Accounting for Stock-Based Compensation
Prior to November 1, 2004, the Company accounted for share-based payments under the intrinsic value method recognition and measurement principles of Accounting Principles Board (APB) Opinion No. 25, Accounting for Stock Issued to Employees, and related Interpretations. In accordance with APB No. 25, compensation cost was recognized over the applicable service period for the difference between the exercise price of the award and the fair value of the stock price on the grant date. During 2004, options were granted for 112,500 shares. There was full recognition of the related compensation cost of $68,625 during the three months ended April 30, 2004.

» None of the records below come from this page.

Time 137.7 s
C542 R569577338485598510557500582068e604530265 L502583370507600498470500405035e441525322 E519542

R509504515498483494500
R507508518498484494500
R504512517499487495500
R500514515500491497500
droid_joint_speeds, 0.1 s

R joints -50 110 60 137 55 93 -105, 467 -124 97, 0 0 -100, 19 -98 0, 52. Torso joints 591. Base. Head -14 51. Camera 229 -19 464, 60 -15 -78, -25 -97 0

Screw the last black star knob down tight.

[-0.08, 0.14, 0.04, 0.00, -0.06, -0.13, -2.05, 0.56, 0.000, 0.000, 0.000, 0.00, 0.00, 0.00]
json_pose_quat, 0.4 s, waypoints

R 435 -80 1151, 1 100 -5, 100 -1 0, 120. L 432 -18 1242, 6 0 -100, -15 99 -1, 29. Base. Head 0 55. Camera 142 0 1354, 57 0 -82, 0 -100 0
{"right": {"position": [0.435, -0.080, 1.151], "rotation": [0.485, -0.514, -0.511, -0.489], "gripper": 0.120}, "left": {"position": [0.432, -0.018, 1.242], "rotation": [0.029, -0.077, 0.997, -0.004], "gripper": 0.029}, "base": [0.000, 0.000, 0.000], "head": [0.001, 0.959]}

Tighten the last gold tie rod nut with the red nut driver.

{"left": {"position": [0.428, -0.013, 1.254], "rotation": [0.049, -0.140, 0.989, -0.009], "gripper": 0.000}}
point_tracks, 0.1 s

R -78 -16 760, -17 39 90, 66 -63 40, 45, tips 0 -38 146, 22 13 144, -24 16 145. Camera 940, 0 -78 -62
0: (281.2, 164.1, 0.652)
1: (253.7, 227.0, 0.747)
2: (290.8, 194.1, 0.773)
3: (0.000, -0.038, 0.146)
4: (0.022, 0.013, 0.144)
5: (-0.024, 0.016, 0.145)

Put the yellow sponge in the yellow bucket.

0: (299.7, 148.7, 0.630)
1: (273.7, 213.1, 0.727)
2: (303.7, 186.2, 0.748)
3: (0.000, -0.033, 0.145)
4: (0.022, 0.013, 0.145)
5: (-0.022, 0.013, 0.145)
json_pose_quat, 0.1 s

On November 1, 2004, the Company early adopted Statement of Financial Accounting Standards No. 123 (Revised 2004), Share-Based Payment (SFAS No. 123 R). SFAS No. 123R requires all share-based payments to employees, including grants of employee stock options and purchases under employee stock purchase plans, to be recognized as an operating expense in the income statement. The cost of such share-based payments is to be recognized over the requisite service period based on fair values measured on the grant date of the award. The Company adopted SFAS No. 123R using the modified prospective method. Under this method, SFAS No. 123R applies to new awards and to awards modified, repurchased, or cancelled after October 31, 2004. Additionally, compensation cost for the portion of awards for which the requisite service has not been rendered that are outstanding as of October 31, 2004 is recognized as the requisite service is rendered. The adoption of SFAS No. 123R had no effect on the Companys financial statements at the date of adoption, since the requisite service had been rendered for all awards outstanding as of October 31, 2004.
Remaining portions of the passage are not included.